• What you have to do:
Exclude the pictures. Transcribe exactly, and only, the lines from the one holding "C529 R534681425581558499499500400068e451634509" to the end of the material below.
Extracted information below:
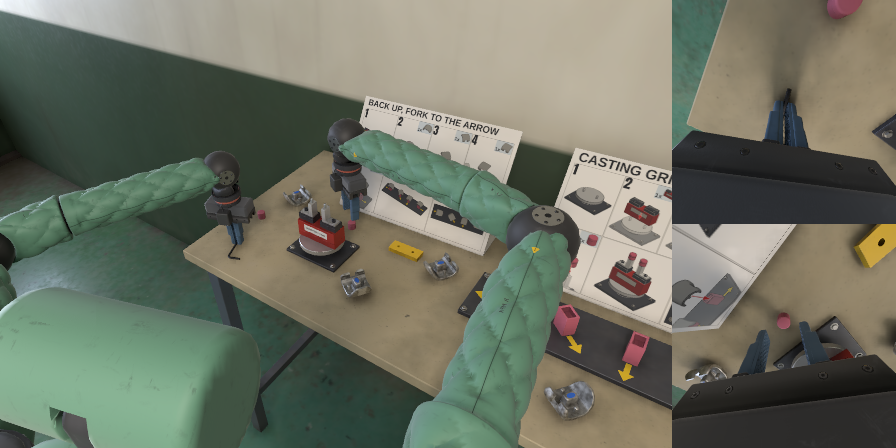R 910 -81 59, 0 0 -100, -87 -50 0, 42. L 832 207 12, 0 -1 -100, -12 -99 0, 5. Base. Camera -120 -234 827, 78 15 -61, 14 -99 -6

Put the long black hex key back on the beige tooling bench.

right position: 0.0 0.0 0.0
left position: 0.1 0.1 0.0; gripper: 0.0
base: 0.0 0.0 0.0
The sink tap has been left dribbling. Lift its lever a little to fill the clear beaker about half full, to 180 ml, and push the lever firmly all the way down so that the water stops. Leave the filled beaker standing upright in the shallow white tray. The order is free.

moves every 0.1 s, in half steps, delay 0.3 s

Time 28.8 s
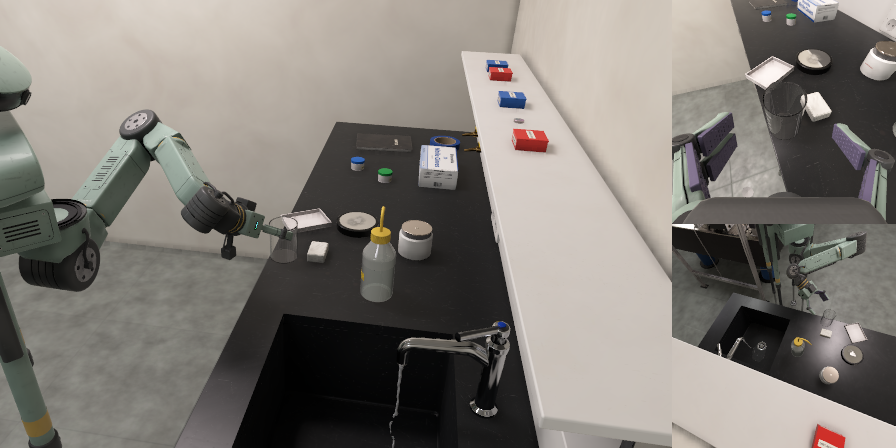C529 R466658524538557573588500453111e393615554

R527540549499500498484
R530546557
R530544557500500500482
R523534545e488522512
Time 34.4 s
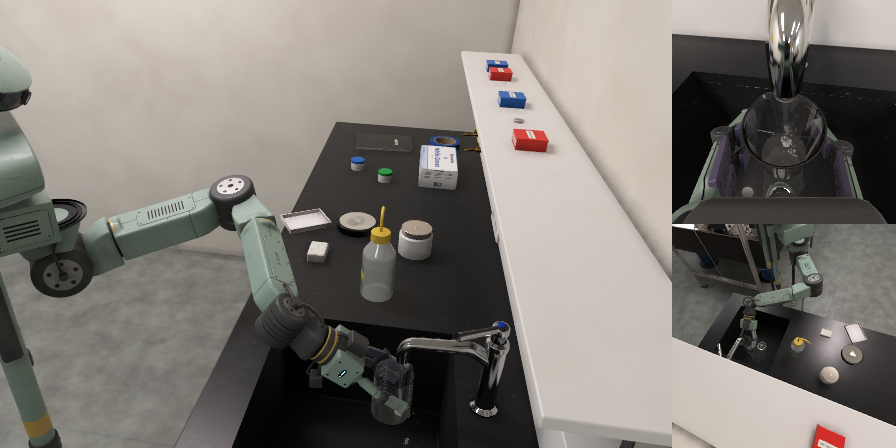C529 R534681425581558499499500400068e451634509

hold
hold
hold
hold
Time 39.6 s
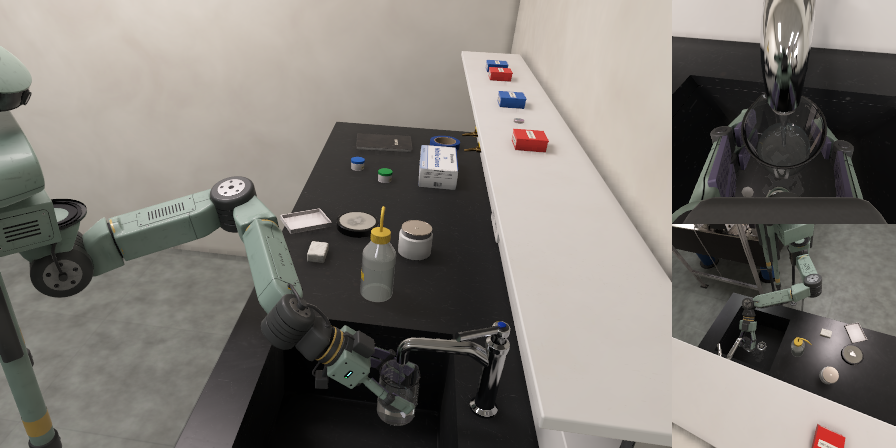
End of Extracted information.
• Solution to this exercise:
C529 R534681425581558499499500400068e451634509

hold
hold
hold
hold
Time 39.6 s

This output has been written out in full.